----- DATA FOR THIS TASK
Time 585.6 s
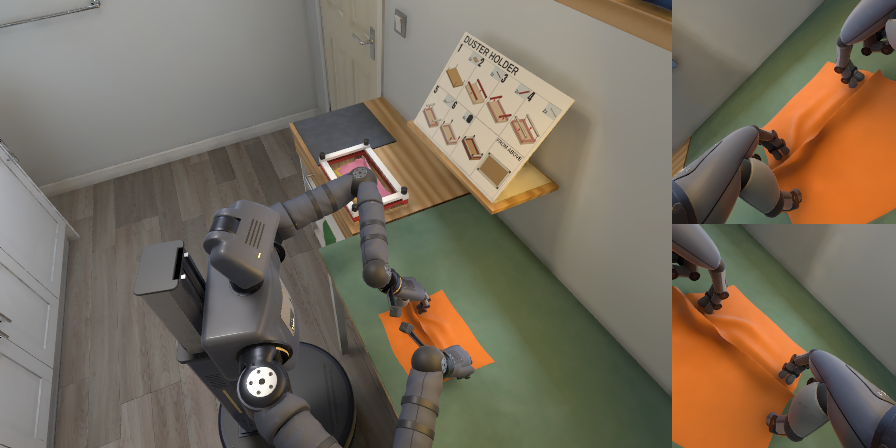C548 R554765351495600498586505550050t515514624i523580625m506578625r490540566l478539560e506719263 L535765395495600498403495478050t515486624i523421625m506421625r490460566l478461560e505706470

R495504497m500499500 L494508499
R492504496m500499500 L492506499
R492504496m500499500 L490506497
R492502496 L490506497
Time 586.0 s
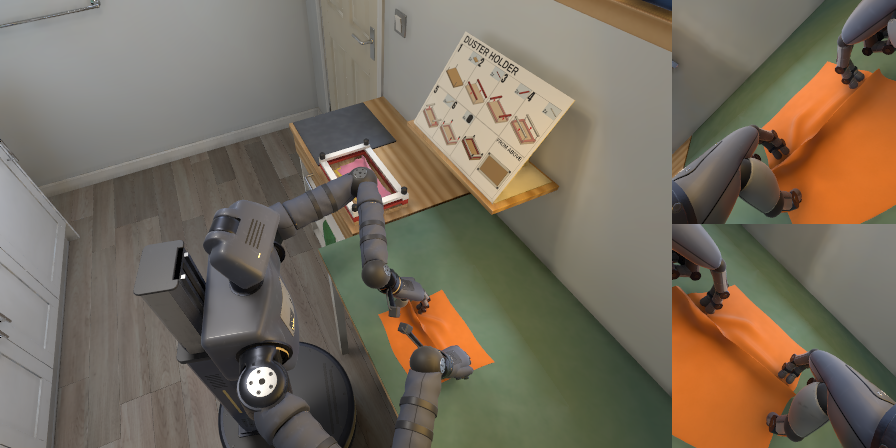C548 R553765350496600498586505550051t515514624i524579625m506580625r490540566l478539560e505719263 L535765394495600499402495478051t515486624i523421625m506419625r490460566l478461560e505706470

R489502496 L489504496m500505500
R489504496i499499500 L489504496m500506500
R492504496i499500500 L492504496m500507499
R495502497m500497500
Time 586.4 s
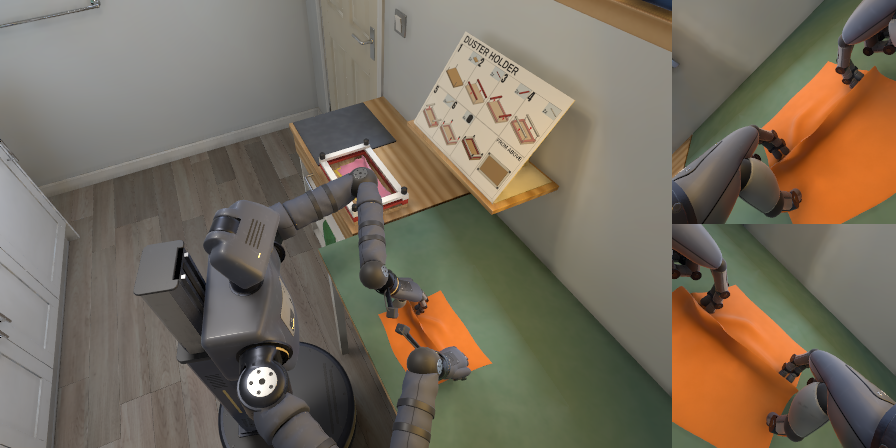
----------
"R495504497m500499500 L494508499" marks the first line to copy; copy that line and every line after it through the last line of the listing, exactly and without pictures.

R495504497m500499500 L494508499
R492504496m500499500 L492506499
R492504496m500499500 L490506497
R492502496 L490506497
Time 586.0 s
C548 R553765350496600498586505550051t515514624i524579625m506580625r490540566l478539560e505719263 L535765394495600499402495478051t515486624i523421625m506419625r490460566l478461560e505706470

R489502496 L489504496m500505500
R489504496i499499500 L489504496m500506500
R492504496i499500500 L492504496m500507499
R495502497m500497500
Time 586.4 s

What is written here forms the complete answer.